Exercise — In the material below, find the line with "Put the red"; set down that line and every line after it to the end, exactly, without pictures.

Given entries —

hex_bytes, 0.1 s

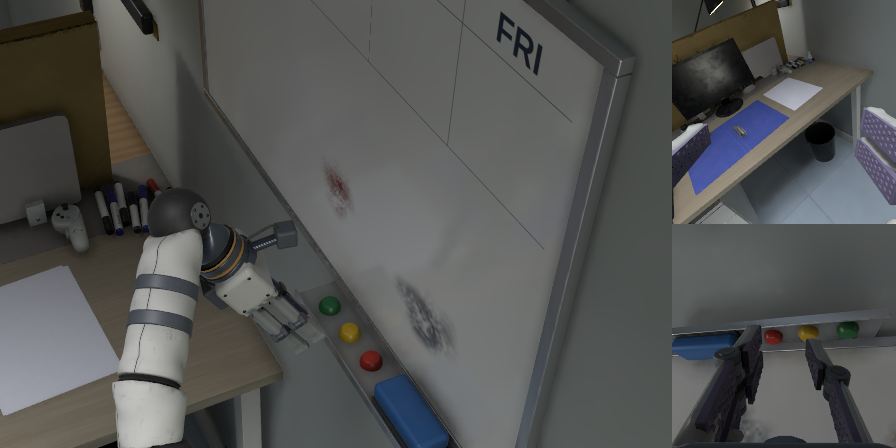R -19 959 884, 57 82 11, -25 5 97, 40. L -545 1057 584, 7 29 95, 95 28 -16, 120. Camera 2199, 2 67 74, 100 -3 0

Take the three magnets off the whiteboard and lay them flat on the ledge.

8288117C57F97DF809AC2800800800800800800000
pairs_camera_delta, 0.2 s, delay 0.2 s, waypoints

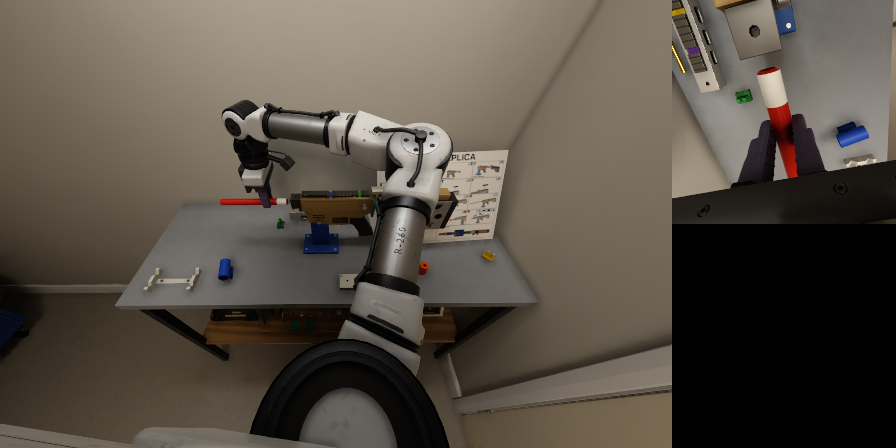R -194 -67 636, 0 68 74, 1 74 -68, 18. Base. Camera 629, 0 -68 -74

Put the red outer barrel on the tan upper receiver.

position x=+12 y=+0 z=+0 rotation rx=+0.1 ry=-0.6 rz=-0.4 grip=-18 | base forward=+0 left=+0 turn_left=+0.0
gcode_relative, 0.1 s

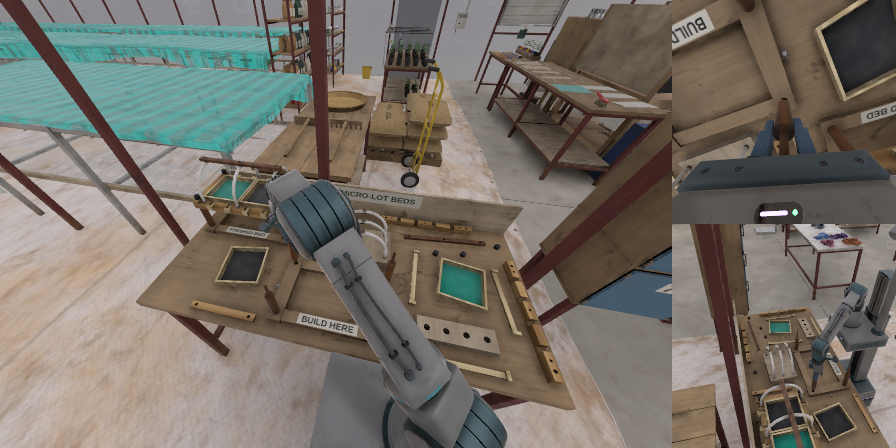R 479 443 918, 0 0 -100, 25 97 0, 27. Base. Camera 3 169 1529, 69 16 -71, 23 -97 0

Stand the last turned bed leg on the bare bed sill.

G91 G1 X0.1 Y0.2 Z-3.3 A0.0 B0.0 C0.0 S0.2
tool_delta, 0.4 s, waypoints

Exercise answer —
Put the red outer barrel on the tan upper receiver.

position x=+12 y=+0 z=+0 rotation rx=+0.1 ry=-0.6 rz=-0.4 grip=-18 | base forward=+0 left=+0 turn_left=+0.0
gcode_relative, 0.1 s

R 479 443 918, 0 0 -100, 25 97 0, 27. Base. Camera 3 169 1529, 69 16 -71, 23 -97 0

Stand the last turned bed leg on the bare bed sill.

G91 G1 X0.1 Y0.2 Z-3.3 A0.0 B0.0 C0.0 S0.2
tool_delta, 0.4 s, waypoints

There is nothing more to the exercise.